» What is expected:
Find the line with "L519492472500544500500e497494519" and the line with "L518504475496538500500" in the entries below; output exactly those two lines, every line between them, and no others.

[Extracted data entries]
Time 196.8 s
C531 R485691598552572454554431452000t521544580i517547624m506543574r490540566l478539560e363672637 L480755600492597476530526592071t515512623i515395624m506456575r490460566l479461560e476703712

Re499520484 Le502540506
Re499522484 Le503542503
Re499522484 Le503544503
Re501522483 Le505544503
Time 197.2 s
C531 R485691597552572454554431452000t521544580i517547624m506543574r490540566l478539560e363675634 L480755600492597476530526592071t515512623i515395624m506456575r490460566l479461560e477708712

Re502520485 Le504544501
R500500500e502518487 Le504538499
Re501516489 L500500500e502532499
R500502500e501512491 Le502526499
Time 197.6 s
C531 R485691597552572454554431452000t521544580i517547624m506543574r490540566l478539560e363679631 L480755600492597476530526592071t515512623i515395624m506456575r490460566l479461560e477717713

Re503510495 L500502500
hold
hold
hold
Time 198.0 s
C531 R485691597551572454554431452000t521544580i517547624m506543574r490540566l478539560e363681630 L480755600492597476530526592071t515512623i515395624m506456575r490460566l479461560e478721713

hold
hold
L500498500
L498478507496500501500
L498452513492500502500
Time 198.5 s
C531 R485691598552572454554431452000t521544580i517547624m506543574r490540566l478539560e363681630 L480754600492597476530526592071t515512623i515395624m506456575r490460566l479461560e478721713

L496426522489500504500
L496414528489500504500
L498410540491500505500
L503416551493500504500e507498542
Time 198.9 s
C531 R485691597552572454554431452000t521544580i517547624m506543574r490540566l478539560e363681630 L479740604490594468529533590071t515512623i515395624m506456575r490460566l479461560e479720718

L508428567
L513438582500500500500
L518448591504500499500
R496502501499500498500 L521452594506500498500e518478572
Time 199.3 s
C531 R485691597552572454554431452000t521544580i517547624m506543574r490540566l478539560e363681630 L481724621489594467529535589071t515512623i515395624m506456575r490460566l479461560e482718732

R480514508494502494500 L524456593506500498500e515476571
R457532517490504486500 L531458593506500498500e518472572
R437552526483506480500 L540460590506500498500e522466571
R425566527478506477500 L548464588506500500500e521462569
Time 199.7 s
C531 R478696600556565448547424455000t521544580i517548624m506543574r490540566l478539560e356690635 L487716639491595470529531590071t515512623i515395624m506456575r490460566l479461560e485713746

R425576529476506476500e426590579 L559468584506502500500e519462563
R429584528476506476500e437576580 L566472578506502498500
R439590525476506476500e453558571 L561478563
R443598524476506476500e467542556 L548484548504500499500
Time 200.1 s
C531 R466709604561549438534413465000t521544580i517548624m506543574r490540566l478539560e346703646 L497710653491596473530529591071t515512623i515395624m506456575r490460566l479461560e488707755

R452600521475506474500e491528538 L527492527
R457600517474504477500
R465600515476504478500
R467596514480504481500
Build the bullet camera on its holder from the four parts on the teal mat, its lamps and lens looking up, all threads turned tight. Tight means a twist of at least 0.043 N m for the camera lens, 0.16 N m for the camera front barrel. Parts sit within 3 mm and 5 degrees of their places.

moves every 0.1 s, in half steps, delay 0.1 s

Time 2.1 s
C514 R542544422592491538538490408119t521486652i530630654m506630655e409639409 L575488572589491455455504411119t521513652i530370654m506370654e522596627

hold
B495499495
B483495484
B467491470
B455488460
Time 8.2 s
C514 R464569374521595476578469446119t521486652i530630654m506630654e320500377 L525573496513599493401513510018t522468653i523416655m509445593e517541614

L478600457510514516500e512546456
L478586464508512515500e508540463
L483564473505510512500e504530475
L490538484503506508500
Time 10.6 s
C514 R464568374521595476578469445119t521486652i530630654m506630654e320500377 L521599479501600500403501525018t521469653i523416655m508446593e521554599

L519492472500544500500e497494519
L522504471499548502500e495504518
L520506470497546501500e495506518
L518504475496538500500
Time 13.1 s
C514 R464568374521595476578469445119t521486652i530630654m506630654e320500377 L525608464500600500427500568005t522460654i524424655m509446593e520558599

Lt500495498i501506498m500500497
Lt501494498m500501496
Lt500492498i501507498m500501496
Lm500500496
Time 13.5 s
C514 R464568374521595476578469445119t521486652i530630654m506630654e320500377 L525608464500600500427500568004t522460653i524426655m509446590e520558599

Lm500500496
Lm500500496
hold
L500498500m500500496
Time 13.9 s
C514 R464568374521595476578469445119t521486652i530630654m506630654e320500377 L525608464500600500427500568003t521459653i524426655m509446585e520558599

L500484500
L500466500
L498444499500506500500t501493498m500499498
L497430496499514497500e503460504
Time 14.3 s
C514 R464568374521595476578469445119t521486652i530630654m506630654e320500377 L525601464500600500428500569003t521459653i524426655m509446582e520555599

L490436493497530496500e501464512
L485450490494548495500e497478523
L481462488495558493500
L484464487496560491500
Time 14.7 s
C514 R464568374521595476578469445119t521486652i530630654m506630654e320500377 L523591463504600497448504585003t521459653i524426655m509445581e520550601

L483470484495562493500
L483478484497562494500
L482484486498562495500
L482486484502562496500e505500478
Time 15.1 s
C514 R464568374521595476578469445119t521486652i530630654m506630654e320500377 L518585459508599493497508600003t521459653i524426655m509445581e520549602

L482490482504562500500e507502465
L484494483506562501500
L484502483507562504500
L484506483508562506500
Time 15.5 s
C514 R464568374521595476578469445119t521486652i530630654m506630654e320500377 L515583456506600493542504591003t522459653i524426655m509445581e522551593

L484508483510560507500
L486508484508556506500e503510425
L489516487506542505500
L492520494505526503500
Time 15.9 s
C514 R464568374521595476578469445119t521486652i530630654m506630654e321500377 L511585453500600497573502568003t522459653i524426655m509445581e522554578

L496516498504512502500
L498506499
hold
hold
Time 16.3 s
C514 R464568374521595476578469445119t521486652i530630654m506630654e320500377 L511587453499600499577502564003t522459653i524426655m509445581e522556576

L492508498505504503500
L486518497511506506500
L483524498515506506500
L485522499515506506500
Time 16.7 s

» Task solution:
L519492472500544500500e497494519
L522504471499548502500e495504518
L520506470497546501500e495506518
L518504475496538500500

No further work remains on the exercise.